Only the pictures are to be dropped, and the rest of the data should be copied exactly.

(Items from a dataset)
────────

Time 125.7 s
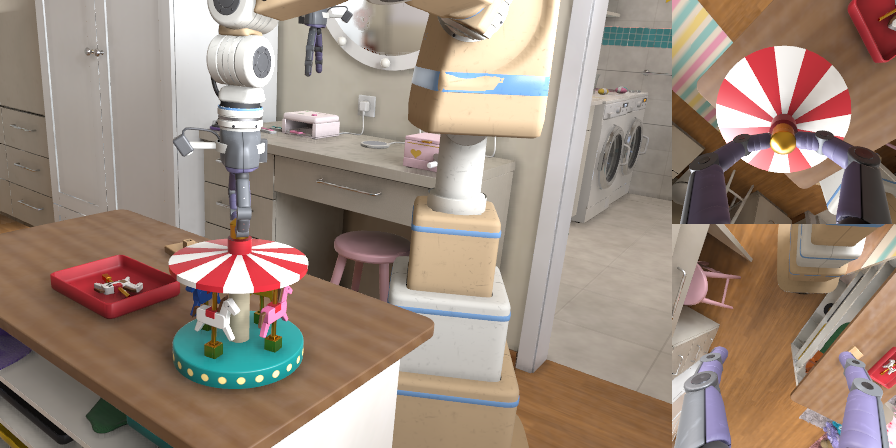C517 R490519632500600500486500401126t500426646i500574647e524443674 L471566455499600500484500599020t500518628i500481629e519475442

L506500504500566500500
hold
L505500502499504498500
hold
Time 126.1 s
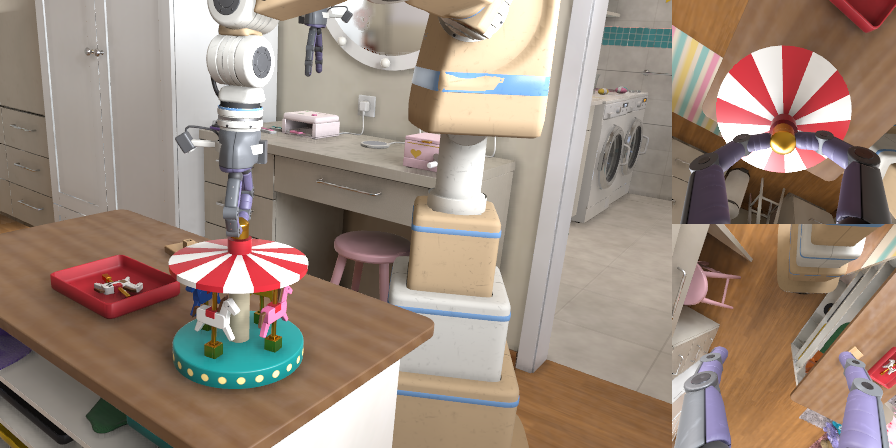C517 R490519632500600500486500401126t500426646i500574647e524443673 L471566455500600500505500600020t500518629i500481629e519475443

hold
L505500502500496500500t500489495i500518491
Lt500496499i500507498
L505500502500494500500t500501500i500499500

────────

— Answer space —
Time 125.7 s
C517 R490519632500600500486500401126t500426646i500574647e524443674 L471566455499600500484500599020t500518628i500481629e519475442

L506500504500566500500
hold
L505500502499504498500
hold
Time 126.1 s
C517 R490519632500600500486500401126t500426646i500574647e524443673 L471566455500600500505500600020t500518629i500481629e519475443

hold
L505500502500496500500t500489495i500518491
Lt500496499i500507498
L505500502500494500500t500501500i500499500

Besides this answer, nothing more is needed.